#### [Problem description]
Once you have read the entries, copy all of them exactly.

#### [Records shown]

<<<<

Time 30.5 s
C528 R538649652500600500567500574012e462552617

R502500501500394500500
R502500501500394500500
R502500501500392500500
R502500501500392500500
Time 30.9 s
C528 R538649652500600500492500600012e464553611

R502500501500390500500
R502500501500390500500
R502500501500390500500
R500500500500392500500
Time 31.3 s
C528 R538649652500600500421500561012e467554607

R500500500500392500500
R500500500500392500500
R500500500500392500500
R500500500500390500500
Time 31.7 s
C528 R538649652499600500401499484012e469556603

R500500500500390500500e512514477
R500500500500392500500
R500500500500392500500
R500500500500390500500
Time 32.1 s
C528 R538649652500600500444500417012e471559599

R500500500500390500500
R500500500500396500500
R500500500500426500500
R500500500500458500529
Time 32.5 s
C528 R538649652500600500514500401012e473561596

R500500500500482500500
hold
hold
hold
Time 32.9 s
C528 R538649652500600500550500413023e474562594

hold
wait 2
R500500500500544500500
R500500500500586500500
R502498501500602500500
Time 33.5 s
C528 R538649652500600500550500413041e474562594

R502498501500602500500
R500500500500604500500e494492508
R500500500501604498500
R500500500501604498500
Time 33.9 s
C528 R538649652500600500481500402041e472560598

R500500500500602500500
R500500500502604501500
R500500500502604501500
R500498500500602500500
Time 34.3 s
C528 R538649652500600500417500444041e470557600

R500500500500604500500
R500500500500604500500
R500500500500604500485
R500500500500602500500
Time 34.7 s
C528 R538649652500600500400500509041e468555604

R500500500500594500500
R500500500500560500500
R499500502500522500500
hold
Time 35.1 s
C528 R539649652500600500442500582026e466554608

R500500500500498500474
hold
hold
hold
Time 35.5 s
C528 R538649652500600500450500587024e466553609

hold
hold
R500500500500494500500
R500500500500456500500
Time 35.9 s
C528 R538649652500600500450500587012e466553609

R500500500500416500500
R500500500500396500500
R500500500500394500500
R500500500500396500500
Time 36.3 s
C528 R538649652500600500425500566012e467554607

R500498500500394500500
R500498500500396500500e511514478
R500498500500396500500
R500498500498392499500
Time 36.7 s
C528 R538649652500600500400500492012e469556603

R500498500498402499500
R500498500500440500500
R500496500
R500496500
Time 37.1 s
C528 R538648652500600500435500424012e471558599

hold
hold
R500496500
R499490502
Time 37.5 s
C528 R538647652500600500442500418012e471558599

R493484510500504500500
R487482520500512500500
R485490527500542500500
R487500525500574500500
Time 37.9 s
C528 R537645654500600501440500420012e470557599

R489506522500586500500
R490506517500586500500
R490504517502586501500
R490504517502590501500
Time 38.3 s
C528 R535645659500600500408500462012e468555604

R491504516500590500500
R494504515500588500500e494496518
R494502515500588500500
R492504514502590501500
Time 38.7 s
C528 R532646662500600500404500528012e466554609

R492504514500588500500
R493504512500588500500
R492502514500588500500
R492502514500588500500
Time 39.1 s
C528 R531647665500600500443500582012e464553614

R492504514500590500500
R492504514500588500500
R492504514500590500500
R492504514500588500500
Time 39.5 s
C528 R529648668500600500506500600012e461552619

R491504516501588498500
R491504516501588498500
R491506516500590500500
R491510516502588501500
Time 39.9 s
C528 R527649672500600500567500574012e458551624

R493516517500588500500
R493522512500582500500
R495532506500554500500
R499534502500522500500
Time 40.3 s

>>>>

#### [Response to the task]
Time 30.5 s
C528 R538649652500600500567500574012e462552617

R502500501500394500500
R502500501500394500500
R502500501500392500500
R502500501500392500500
Time 30.9 s
C528 R538649652500600500492500600012e464553611

R502500501500390500500
R502500501500390500500
R502500501500390500500
R500500500500392500500
Time 31.3 s
C528 R538649652500600500421500561012e467554607

R500500500500392500500
R500500500500392500500
R500500500500392500500
R500500500500390500500
Time 31.7 s
C528 R538649652499600500401499484012e469556603

R500500500500390500500e512514477
R500500500500392500500
R500500500500392500500
R500500500500390500500
Time 32.1 s
C528 R538649652500600500444500417012e471559599

R500500500500390500500
R500500500500396500500
R500500500500426500500
R500500500500458500529
Time 32.5 s
C528 R538649652500600500514500401012e473561596

R500500500500482500500
hold
hold
hold
Time 32.9 s
C528 R538649652500600500550500413023e474562594

hold
wait 2
R500500500500544500500
R500500500500586500500
R502498501500602500500
Time 33.5 s
C528 R538649652500600500550500413041e474562594

R502498501500602500500
R500500500500604500500e494492508
R500500500501604498500
R500500500501604498500
Time 33.9 s
C528 R538649652500600500481500402041e472560598

R500500500500602500500
R500500500502604501500
R500500500502604501500
R500498500500602500500
Time 34.3 s
C528 R538649652500600500417500444041e470557600

R500500500500604500500
R500500500500604500500
R500500500500604500485
R500500500500602500500
Time 34.7 s
C528 R538649652500600500400500509041e468555604

R500500500500594500500
R500500500500560500500
R499500502500522500500
hold
Time 35.1 s
C528 R539649652500600500442500582026e466554608

R500500500500498500474
hold
hold
hold
Time 35.5 s
C528 R538649652500600500450500587024e466553609

hold
hold
R500500500500494500500
R500500500500456500500
Time 35.9 s
C528 R538649652500600500450500587012e466553609

R500500500500416500500
R500500500500396500500
R500500500500394500500
R500500500500396500500
Time 36.3 s
C528 R538649652500600500425500566012e467554607

R500498500500394500500
R500498500500396500500e511514478
R500498500500396500500
R500498500498392499500
Time 36.7 s
C528 R538649652500600500400500492012e469556603

R500498500498402499500
R500498500500440500500
R500496500
R500496500
Time 37.1 s
C528 R538648652500600500435500424012e471558599

hold
hold
R500496500
R499490502
Time 37.5 s
C528 R538647652500600500442500418012e471558599

R493484510500504500500
R487482520500512500500
R485490527500542500500
R487500525500574500500
Time 37.9 s
C528 R537645654500600501440500420012e470557599

R489506522500586500500
R490506517500586500500
R490504517502586501500
R490504517502590501500
Time 38.3 s
C528 R535645659500600500408500462012e468555604

R491504516500590500500
R494504515500588500500e494496518
R494502515500588500500
R492504514502590501500
Time 38.7 s
C528 R532646662500600500404500528012e466554609

R492504514500588500500
R493504512500588500500
R492502514500588500500
R492502514500588500500
Time 39.1 s
C528 R531647665500600500443500582012e464553614

R492504514500590500500
R492504514500588500500
R492504514500590500500
R492504514500588500500
Time 39.5 s
C528 R529648668500600500506500600012e461552619

R491504516501588498500
R491504516501588498500
R491506516500590500500
R491510516502588501500
Time 39.9 s
C528 R527649672500600500567500574012e458551624

R493516517500588500500
R493522512500582500500
R495532506500554500500
R499534502500522500500
Time 40.3 s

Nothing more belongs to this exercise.